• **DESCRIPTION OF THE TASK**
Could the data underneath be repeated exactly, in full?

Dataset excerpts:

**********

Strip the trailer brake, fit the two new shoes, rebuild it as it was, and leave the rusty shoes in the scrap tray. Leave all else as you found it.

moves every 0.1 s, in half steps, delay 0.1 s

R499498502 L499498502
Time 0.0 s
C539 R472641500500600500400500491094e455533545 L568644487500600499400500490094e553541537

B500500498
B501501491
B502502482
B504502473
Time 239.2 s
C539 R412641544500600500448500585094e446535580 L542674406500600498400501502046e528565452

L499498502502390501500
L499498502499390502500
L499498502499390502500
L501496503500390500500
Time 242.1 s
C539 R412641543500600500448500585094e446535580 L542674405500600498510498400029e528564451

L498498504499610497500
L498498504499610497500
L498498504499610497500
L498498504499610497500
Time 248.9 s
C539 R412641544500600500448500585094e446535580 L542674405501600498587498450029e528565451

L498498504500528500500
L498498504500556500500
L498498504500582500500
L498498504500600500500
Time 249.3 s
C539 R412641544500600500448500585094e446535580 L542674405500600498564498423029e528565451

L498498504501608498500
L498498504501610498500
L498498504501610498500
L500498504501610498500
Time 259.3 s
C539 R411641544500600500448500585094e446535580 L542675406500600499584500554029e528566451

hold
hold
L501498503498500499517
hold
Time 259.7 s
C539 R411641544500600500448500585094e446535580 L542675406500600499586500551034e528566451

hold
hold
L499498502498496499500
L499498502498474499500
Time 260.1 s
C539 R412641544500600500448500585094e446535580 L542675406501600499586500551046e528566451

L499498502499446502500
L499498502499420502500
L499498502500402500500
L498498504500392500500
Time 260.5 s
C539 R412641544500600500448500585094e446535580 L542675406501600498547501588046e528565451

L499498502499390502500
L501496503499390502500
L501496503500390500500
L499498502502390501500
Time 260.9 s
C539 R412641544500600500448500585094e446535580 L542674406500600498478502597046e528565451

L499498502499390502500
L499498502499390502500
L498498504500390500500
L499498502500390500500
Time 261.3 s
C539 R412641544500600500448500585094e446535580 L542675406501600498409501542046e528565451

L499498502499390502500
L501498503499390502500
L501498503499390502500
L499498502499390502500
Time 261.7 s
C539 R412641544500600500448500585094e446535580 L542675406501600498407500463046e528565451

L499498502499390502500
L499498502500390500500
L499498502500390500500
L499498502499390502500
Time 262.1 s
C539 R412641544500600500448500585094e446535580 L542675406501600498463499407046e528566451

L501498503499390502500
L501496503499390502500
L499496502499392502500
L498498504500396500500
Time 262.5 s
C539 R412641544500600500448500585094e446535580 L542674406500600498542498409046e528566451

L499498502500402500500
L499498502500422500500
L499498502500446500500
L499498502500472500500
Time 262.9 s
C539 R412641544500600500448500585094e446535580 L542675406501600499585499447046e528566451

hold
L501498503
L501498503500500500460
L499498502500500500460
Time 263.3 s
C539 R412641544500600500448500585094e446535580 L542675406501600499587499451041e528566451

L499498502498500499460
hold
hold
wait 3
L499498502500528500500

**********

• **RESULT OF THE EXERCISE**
Strip the trailer brake, fit the two new shoes, rebuild it as it was, and leave the rusty shoes in the scrap tray. Leave all else as you found it.

moves every 0.1 s, in half steps, delay 0.1 s

R499498502 L499498502
Time 0.0 s
C539 R472641500500600500400500491094e455533545 L568644487500600499400500490094e553541537

B500500498
B501501491
B502502482
B504502473
Time 239.2 s
C539 R412641544500600500448500585094e446535580 L542674406500600498400501502046e528565452

L499498502502390501500
L499498502499390502500
L499498502499390502500
L501496503500390500500
Time 242.1 s
C539 R412641543500600500448500585094e446535580 L542674405500600498510498400029e528564451

L498498504499610497500
L498498504499610497500
L498498504499610497500
L498498504499610497500
Time 248.9 s
C539 R412641544500600500448500585094e446535580 L542674405501600498587498450029e528565451

L498498504500528500500
L498498504500556500500
L498498504500582500500
L498498504500600500500
Time 249.3 s
C539 R412641544500600500448500585094e446535580 L542674405500600498564498423029e528565451

L498498504501608498500
L498498504501610498500
L498498504501610498500
L500498504501610498500
Time 259.3 s
C539 R411641544500600500448500585094e446535580 L542675406500600499584500554029e528566451

hold
hold
L501498503498500499517
hold
Time 259.7 s
C539 R411641544500600500448500585094e446535580 L542675406500600499586500551034e528566451

hold
hold
L499498502498496499500
L499498502498474499500
Time 260.1 s
C539 R412641544500600500448500585094e446535580 L542675406501600499586500551046e528566451

L499498502499446502500
L499498502499420502500
L499498502500402500500
L498498504500392500500
Time 260.5 s
C539 R412641544500600500448500585094e446535580 L542675406501600498547501588046e528565451

L499498502499390502500
L501496503499390502500
L501496503500390500500
L499498502502390501500
Time 260.9 s
C539 R412641544500600500448500585094e446535580 L542674406500600498478502597046e528565451

L499498502499390502500
L499498502499390502500
L498498504500390500500
L499498502500390500500
Time 261.3 s
C539 R412641544500600500448500585094e446535580 L542675406501600498409501542046e528565451

L499498502499390502500
L501498503499390502500
L501498503499390502500
L499498502499390502500
Time 261.7 s
C539 R412641544500600500448500585094e446535580 L542675406501600498407500463046e528565451

L499498502499390502500
L499498502500390500500
L499498502500390500500
L499498502499390502500
Time 262.1 s
C539 R412641544500600500448500585094e446535580 L542675406501600498463499407046e528566451

L501498503499390502500
L501496503499390502500
L499496502499392502500
L498498504500396500500
Time 262.5 s
C539 R412641544500600500448500585094e446535580 L542674406500600498542498409046e528566451

L499498502500402500500
L499498502500422500500
L499498502500446500500
L499498502500472500500
Time 262.9 s
C539 R412641544500600500448500585094e446535580 L542675406501600499585499447046e528566451

hold
L501498503
L501498503500500500460
L499498502500500500460
Time 263.3 s
C539 R412641544500600500448500585094e446535580 L542675406501600499587499451041e528566451

L499498502498500499460
hold
hold
wait 3
L499498502500528500500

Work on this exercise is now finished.